The Short Answer
The name you list does correspond to the first compound shown under the naming scheme you were given for the second compound, however last I checked the IUPAC scheme recommends "N,N-dimethyl-2-propanamine" not "N,N-dimethylamine-2-propane" if you want to be really strict about it.
A More Realistic Look at Naming
Putting all that aside, you'll not often see simple substituted amines referred to this way by chemists. IUPAC naming in general is useful for unambiguously naming large, tricky compounds but for smaller garden-variety ones it's often seen as unnecessarily cumbersome.
The IUPAC scheme names amines in reference to the longest carbon chain (e.g. "N,N-dimethyl-2-propanamine"). The more common scheme for amines with relatively simple substituents is to name them in reference to the amine group instead (e.g. "dimethyl isopropyl amine").
This is similar to the common-name schemes for most other rotationally symmetric functional groups. In general, they're formatted:
[substituents, alphabetical if you're a pedant] followed by [type of compound]

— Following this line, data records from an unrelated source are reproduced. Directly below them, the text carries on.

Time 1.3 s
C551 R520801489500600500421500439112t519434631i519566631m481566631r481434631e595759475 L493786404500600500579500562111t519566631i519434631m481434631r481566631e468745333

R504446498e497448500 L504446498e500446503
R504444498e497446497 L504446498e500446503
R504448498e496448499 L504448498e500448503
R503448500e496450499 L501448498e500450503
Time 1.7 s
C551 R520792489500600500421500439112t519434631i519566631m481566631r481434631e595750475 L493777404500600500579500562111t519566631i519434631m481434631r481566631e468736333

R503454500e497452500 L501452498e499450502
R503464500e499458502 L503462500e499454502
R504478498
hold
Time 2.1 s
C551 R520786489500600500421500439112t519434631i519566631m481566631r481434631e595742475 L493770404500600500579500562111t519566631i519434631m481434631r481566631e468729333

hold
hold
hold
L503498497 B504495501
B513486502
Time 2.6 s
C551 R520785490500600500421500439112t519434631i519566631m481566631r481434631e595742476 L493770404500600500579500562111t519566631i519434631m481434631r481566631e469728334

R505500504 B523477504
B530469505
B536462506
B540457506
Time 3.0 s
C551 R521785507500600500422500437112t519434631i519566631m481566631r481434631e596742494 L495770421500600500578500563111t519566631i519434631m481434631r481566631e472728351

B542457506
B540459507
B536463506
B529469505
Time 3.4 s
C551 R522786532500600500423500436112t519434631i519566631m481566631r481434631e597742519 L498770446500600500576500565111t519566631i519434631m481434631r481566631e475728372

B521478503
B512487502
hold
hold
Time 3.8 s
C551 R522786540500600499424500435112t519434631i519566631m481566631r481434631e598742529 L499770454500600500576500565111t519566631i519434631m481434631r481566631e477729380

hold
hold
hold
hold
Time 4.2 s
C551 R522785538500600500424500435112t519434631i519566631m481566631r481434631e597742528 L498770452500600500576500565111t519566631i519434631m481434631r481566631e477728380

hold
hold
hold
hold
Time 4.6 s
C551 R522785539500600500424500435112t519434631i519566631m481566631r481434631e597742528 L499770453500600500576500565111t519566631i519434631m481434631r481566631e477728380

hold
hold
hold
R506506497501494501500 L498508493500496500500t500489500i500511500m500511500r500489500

For example, the compound consisting of a methyl group and an ethyl group attached to an ether, ketone, or sulfide would be called "methyl ethyl ether", "methyl ethyl ketone", or "methyl ethyl sulfide" respectively.
Finally returning to the example you've given, the first compound would most commonly be referred to as "methyl tert-butyl amine" and the second compound would be called "dimethyl isopropyl amine".